BIOSENSORS ON IMPLANTS
PRE-INFECTION DETECTION
Orthopedic infections result from bacteria that differentiate, aggregate, and attach to implants with a hydrated polymeric matrix that forms the biofilm. The biofilm can be considered as a structured organized community of bacterial cells with functional heterogeneity. Different gene expression produces varieties of specialized bacterial cells that provide different functions within the community. At various stages of infection, different types of planktonic cells can perform different functions such as float, attach to surfaces, form single monolayer micro-critters, and twitch to form microcolonies. After attachment, synthesis of extracellular polysaccharide matrix is initiated to form sessile bacteria within the biofilm. Biofilm communities then show a programmed pattern of detachment and release of planktonic cells that spread and multiply, expanding the infection. Additionally, sessile bacteria housed within the biofilm exhibit different phenotypes that are resistant to antibiotics since they can exist in a starved state.
Therefore, medical device infections occur in a slow, progressive, and staged fashion, where a few hundred planktonic bacterial cells, that may initially present as “scouts”, eventually develop into hundreds of billions of bacterial cells. This happens through a very sophisticated hormonal communication system and differentiation of various specialized cells. In this manner a few hundred undetected scouts turn into and invading army of bacterial cells that eventually colonize the implant and bone.
Current art only allows detection of orthopedic infections at a late stage when colonization has already occurred.
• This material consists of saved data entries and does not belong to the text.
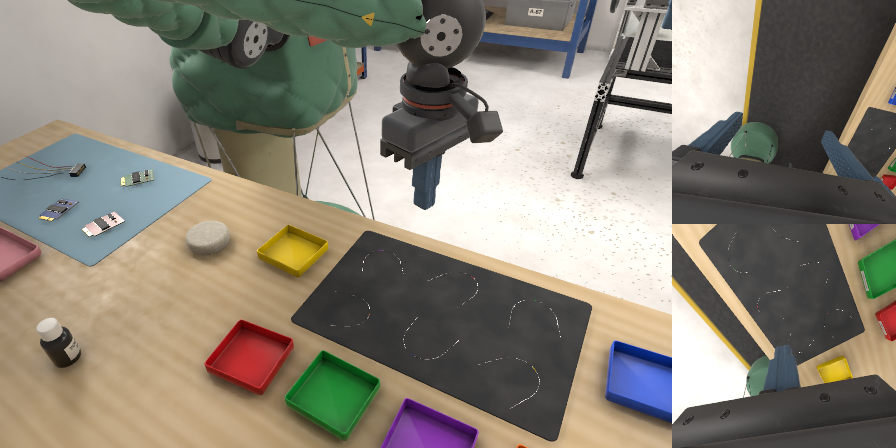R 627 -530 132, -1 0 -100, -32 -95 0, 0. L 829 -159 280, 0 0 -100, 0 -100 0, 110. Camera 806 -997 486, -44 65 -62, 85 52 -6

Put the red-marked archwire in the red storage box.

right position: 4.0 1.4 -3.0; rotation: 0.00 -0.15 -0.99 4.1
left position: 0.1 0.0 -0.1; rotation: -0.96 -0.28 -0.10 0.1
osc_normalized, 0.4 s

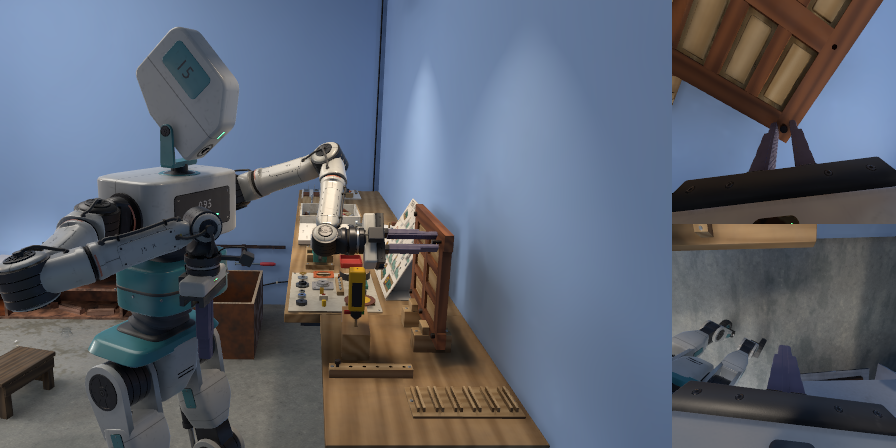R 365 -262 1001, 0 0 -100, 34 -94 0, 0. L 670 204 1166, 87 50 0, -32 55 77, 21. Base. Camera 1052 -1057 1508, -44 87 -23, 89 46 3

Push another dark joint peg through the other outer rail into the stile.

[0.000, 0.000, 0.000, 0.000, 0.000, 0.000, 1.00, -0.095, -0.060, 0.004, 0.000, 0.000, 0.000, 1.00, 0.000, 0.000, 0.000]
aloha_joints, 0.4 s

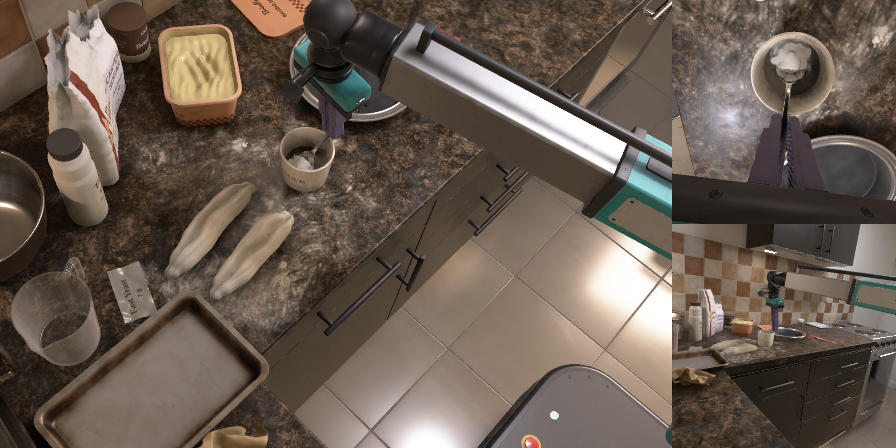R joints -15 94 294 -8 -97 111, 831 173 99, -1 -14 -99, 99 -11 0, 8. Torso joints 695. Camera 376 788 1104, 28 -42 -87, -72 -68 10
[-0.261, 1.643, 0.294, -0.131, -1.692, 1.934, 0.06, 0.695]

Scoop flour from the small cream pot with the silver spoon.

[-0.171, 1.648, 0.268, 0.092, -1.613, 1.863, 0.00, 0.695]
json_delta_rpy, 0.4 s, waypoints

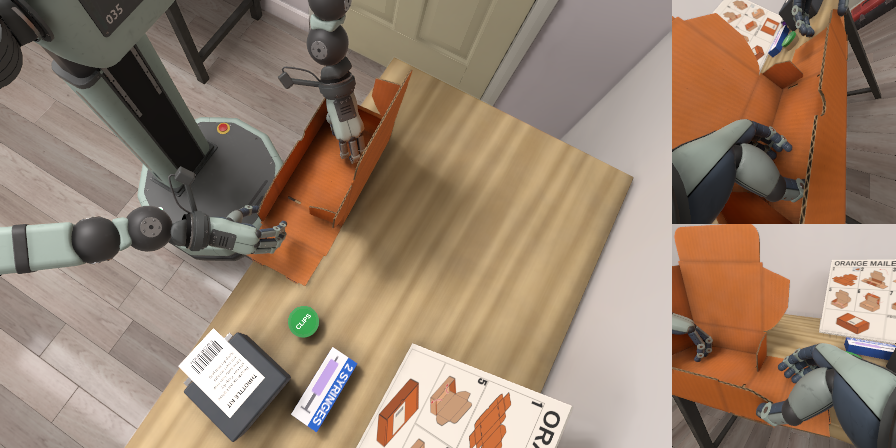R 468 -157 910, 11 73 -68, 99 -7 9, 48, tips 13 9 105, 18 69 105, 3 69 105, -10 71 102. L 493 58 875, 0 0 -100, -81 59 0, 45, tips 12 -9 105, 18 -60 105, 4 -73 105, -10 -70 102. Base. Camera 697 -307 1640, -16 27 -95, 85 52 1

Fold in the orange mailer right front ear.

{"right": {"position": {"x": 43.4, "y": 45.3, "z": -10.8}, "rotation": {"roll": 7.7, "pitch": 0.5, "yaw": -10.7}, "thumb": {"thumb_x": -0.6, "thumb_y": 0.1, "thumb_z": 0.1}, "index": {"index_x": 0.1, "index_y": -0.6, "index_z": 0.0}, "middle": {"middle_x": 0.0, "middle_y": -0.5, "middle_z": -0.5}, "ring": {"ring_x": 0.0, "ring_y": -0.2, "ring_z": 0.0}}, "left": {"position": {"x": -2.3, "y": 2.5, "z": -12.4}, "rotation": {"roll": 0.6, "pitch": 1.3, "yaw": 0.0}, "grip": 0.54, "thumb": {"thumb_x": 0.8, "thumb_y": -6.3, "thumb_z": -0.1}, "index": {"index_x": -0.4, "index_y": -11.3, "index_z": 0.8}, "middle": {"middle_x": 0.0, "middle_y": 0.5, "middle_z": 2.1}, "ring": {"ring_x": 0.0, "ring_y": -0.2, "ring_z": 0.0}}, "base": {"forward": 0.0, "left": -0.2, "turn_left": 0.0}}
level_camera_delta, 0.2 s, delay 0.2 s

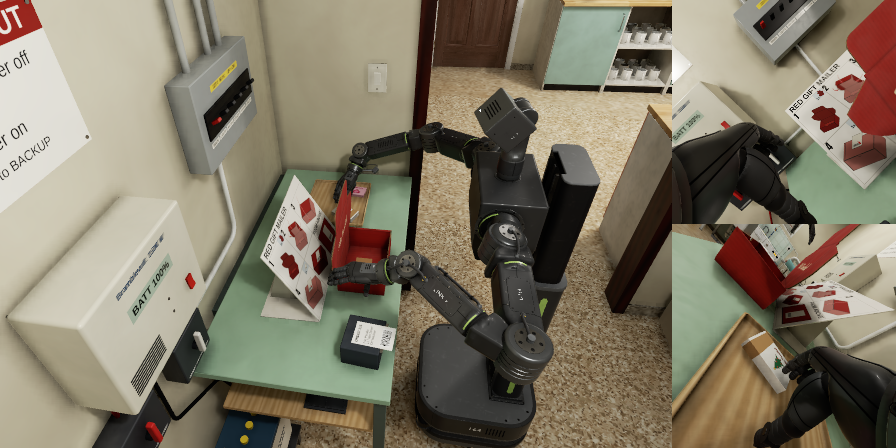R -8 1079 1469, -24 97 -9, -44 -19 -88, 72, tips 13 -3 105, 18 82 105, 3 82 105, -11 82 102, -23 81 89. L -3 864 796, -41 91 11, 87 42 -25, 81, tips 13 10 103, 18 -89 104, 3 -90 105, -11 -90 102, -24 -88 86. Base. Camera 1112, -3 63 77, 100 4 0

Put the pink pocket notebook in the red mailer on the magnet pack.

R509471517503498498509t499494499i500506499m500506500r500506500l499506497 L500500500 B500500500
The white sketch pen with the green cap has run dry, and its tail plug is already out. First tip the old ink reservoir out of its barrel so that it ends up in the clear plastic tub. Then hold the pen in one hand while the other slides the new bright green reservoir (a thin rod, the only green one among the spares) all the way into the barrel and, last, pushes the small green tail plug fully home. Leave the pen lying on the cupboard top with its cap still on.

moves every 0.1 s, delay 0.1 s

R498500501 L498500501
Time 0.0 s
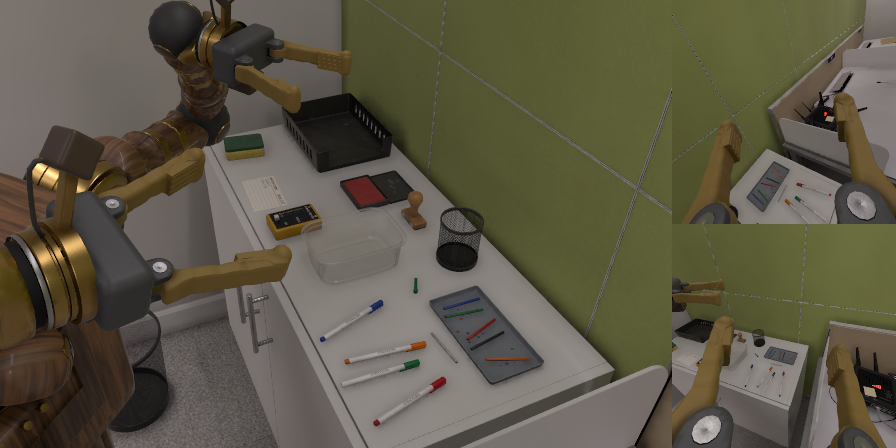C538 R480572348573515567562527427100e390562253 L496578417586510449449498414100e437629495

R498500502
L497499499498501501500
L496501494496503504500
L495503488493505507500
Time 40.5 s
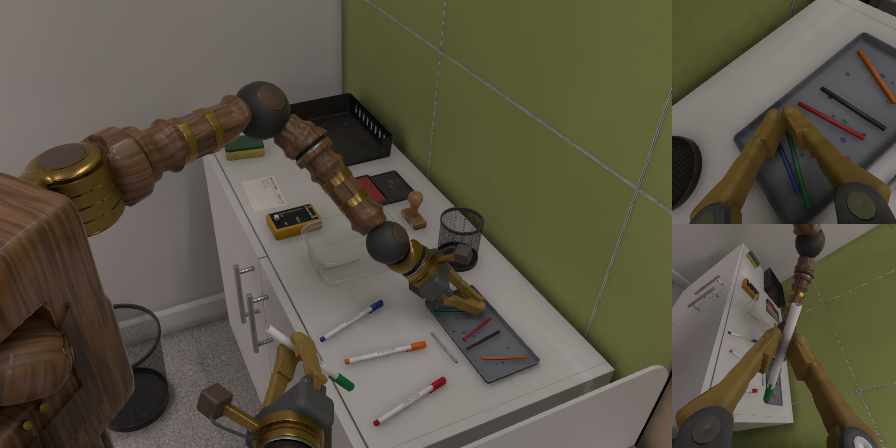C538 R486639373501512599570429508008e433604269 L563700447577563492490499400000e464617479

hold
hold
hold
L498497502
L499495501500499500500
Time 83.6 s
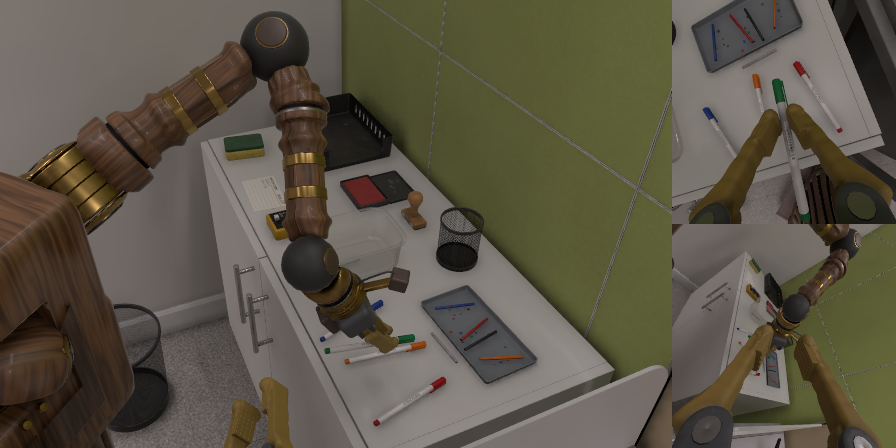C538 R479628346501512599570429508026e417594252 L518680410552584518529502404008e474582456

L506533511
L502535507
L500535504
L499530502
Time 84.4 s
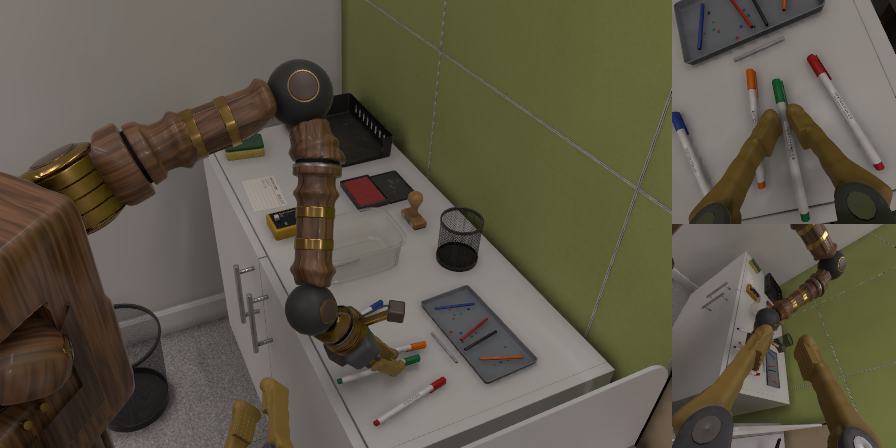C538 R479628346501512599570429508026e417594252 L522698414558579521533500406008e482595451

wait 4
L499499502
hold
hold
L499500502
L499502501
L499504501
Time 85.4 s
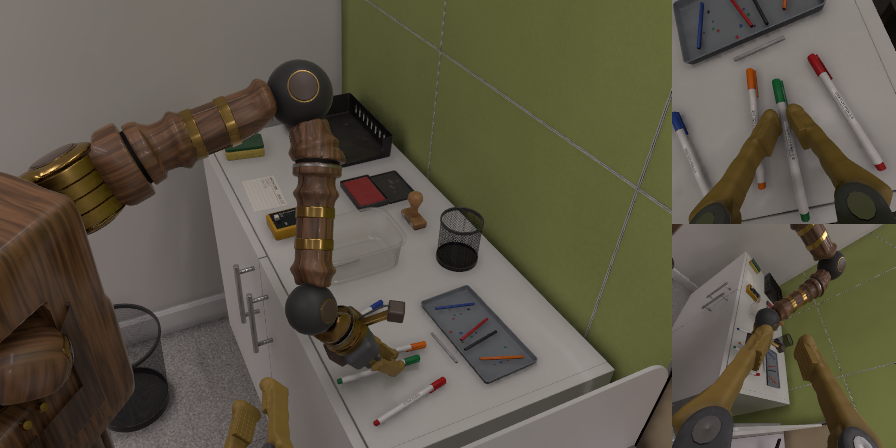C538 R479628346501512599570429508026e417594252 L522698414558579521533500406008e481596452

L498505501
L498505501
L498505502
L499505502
There is a need for early detection of infections. We believe incorporation of biosensors on implants allows detection of a clinical infection before it ever occurs. This can be regarded as “pre-infection” detection. This is similar in concept to the “Pre-cogs” of the movie Minority Report, who could foresee “premediated murders” before they ever occurred. In a similar fashion, biosensors on implants can detect clinical infections before they ever occur.
Estimated cost of treating a pre-infection may simply be the cost of one week of oral antibiotics. Estimated cost of treating cost of treating an infection after colonization maybe as high as $200,000.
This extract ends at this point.